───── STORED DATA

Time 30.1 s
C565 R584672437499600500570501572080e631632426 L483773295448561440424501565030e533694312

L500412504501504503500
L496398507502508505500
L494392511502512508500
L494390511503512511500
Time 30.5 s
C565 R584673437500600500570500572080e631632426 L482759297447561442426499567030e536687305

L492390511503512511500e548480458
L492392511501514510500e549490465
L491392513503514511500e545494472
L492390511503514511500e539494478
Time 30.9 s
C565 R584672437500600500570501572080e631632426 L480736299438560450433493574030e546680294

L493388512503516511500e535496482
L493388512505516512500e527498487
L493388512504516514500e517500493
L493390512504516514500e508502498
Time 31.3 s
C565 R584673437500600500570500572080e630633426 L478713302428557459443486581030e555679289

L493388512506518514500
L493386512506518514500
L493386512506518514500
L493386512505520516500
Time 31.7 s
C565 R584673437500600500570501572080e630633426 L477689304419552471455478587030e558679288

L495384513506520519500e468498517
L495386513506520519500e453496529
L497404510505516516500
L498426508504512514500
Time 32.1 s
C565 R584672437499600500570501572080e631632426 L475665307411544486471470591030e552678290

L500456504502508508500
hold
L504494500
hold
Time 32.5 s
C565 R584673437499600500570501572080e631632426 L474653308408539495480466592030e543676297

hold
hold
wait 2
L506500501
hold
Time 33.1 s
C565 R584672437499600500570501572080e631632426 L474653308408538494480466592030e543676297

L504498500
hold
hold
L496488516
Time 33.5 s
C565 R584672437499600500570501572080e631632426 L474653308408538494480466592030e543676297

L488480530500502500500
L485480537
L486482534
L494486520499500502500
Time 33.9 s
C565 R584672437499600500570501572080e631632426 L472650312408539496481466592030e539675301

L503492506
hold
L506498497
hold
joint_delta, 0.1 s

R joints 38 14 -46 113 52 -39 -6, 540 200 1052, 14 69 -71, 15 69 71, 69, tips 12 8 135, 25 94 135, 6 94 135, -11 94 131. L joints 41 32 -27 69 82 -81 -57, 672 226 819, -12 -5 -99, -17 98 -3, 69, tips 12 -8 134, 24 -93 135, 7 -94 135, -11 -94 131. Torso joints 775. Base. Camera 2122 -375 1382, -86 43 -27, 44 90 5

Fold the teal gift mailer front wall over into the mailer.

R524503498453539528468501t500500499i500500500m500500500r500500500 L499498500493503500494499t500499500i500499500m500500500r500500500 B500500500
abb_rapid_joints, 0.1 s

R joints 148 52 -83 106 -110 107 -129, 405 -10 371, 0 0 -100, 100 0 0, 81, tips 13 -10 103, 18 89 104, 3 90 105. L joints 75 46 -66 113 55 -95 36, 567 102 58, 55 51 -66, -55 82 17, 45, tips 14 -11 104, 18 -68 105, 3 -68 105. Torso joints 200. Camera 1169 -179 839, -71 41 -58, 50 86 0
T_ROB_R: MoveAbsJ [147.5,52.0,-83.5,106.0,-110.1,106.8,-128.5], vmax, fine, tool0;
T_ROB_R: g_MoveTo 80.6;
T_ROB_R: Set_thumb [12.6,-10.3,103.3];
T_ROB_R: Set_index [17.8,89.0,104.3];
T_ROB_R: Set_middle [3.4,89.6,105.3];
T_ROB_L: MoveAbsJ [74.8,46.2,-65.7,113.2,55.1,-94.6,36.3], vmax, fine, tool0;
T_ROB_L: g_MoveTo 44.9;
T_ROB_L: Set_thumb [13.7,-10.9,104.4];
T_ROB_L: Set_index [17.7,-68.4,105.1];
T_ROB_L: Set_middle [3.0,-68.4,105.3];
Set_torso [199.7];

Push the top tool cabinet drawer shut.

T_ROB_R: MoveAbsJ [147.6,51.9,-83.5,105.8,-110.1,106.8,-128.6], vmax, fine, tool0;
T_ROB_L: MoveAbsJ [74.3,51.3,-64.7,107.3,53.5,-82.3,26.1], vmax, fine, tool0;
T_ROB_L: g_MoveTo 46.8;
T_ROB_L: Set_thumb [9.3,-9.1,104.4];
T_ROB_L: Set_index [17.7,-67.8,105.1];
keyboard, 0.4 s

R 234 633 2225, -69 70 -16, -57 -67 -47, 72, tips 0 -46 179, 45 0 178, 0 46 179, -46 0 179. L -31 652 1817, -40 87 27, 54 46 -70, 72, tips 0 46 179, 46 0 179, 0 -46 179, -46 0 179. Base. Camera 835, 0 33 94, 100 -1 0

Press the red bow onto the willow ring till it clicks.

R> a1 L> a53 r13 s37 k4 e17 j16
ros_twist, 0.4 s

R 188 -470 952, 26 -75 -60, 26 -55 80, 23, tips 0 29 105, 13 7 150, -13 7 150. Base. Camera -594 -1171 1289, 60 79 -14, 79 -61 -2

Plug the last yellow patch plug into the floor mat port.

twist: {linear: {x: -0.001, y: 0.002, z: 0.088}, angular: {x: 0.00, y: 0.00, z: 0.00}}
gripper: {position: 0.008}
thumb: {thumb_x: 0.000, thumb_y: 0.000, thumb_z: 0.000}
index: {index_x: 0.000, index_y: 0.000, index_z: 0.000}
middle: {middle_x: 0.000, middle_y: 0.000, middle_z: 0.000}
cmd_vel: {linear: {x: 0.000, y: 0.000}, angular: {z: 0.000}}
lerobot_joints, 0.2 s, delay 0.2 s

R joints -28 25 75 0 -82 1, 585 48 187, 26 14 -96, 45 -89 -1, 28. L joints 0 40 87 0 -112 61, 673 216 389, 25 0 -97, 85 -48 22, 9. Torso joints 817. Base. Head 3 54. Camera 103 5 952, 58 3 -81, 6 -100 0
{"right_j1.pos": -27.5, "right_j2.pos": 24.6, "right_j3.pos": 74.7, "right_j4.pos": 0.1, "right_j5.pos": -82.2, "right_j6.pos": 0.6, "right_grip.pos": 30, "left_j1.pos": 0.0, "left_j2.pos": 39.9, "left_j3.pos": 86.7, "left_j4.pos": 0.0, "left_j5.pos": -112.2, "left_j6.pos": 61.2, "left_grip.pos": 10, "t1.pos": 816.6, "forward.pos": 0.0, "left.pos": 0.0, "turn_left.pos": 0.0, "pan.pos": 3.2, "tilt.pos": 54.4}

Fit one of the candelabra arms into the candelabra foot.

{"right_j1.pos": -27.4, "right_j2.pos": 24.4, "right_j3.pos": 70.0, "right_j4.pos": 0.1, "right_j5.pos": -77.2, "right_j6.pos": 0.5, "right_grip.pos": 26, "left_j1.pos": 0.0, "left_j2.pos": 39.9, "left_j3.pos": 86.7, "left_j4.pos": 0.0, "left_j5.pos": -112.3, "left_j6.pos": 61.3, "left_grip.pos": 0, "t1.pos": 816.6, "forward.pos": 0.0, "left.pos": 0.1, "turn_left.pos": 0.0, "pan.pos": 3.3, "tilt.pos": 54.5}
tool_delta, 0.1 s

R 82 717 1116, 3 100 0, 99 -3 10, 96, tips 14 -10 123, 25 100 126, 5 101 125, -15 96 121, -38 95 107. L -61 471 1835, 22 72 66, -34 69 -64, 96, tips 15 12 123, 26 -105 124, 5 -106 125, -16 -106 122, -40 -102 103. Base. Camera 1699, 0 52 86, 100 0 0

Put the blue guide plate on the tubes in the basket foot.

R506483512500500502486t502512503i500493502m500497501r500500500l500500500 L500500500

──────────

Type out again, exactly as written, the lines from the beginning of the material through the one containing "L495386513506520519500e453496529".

Time 30.1 s
C565 R584672437499600500570501572080e631632426 L483773295448561440424501565030e533694312

L500412504501504503500
L496398507502508505500
L494392511502512508500
L494390511503512511500
Time 30.5 s
C565 R584673437500600500570500572080e631632426 L482759297447561442426499567030e536687305

L492390511503512511500e548480458
L492392511501514510500e549490465
L491392513503514511500e545494472
L492390511503514511500e539494478
Time 30.9 s
C565 R584672437500600500570501572080e631632426 L480736299438560450433493574030e546680294

L493388512503516511500e535496482
L493388512505516512500e527498487
L493388512504516514500e517500493
L493390512504516514500e508502498
Time 31.3 s
C565 R584673437500600500570500572080e630633426 L478713302428557459443486581030e555679289

L493388512506518514500
L493386512506518514500
L493386512506518514500
L493386512505520516500
Time 31.7 s
C565 R584673437500600500570501572080e630633426 L477689304419552471455478587030e558679288

L495384513506520519500e468498517
L495386513506520519500e453496529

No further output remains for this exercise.